As a general rule, a company is subject to two separate insolvency tests (each triggers insolvency): the parties may enter into forbearance agreements providing for a moratorium on payments to creditors. In view of the above, there is no established practice in Jersey with respect to standstill agreements between a creditor and a debtor, and there is no case law on this point. However, given the very important weight given to Jersey in maintaining contractual agreements between the parties (according to the usual maxim of the agreement is the law of the parties), there does not seem to be any reason why a standstill agreement should not be feasible in this context. As with standstill agreements, there is no “market-compliant” restructuring agreement. However, the terms of a restructuring may include an “interest holiday”, a reduction (or “debt reduction”), the conversion of debt into equity, or the introduction of a convertible loan that will reduce the company`s debt burden but reconcile the interests of creditors with shareholders in the long term. In the current difficult circumstances of the Covid 19 pandemic, where many companies are severely affected and their cash flows are disrupted, the pressure is increasing on companies that bypass the “insolvency zone”, i.e. cannot pay their debts due to a temporary lack of liquidity or short-term debt (possible debt). A company pressured by an aggressive bidder or activist investor believes that a standstill agreement is useful in weakening the unsolicited approach. The deal gives the target company greater control over the deal process, by imposing on the offeror or investor the ability to buy or sell the company`s shares or launch proxy competitions. The Isle of Man Insolvency Act is governed by the Companies Act 1931 and the Winding-up of the Rules 1934.
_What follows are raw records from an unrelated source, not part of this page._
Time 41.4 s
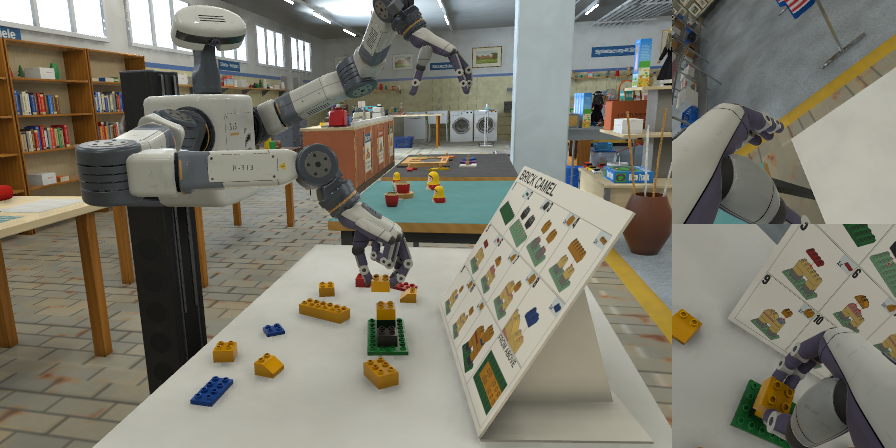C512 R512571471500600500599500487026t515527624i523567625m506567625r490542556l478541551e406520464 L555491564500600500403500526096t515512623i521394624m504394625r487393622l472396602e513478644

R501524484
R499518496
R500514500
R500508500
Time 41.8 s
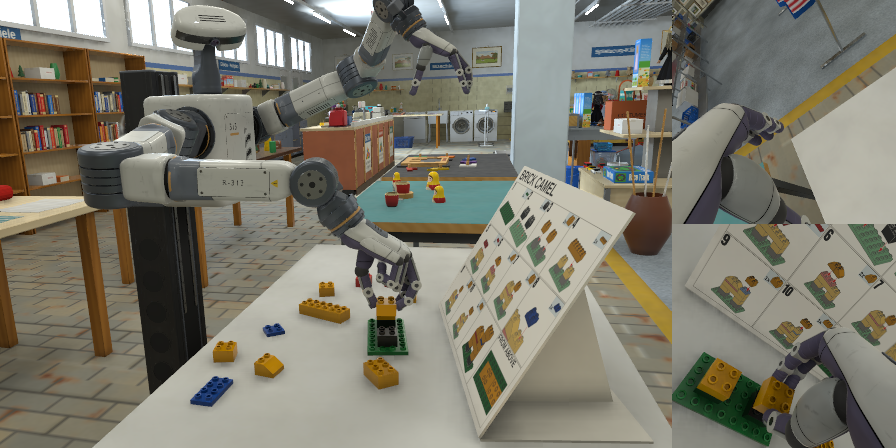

The insolvency law provisions contained in this regime favour the traditional principles of liquidation of a “failing” enterprise and not the more modern approach to saving that “failing” enterprise introduced by the Insolvency Act 1986. However, the Manx courts have shown that they are willing to resort outside the manx coast in circumstances where it appears to be the greatest benefit of all parties involved and to use the more modern means of rescue insolvency, now well established in England and other foreign jurisdictions. It could be argued that the main difference between insolvency regimes in the Isle of Man and England in modern times was the absence of an administrative process on the Isle of Man. There is no doubt that out-of-court restructuring can help reduce the pressure on the courts and be more efficient and effective than court proceedings due to shorter lead times and higher recovery rates. As such, they help companies build confidence in the fairness, transparency and accountability of insolvency and restructuring proceedings. After the economic consequences of the Covid 19 pandemic, these considerations are of great importance to both creditors and debtors.. . . .

Comments are closed.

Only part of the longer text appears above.